In fact, critics argue that policies to protect ‘infant industries’ have the unintended effect of keeping those industries from ever growing up. Fortunately, however, in Japan, the steel industry—and then auto industry, and then the electronics industry—grew up just fine.

Common Questions about Japan’s Ministry of International Trade and Industry

Q: What did Japan’s Ministry of International Trade and Industry focus on during the early stages?

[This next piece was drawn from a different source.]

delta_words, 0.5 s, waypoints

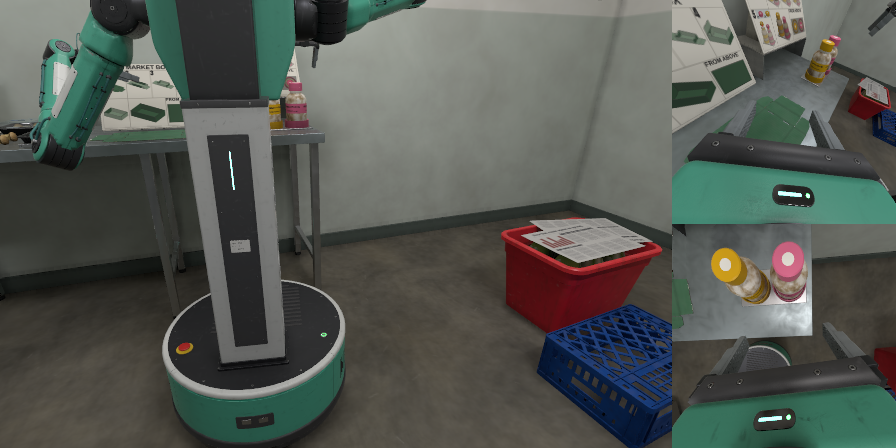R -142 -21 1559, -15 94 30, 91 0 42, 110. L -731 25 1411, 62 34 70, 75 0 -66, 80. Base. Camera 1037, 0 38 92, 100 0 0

Japan’s Ministry of International Trade and Industry or MITI’s focus during that early stage was on rebuilding Japanese heavy industry. It emphasized shipbuilding, and the production of coal, steel, and electricity.

Q: What did the Ministry of International Trade and Industry want new money to be spent on?

The Ministry of International Trade and Industry wanted that new money be spent on state-of-the-art technology; specifically, something called the basic oxygen converter.

Q: What did the Japanese banks want with respect to the steel makers?

All that the Japanese banks wanted was a sense that the steel makers wouldn’t default. And since the Japan Development Bank was in on the deal, it was clear the plan had tacit government approval.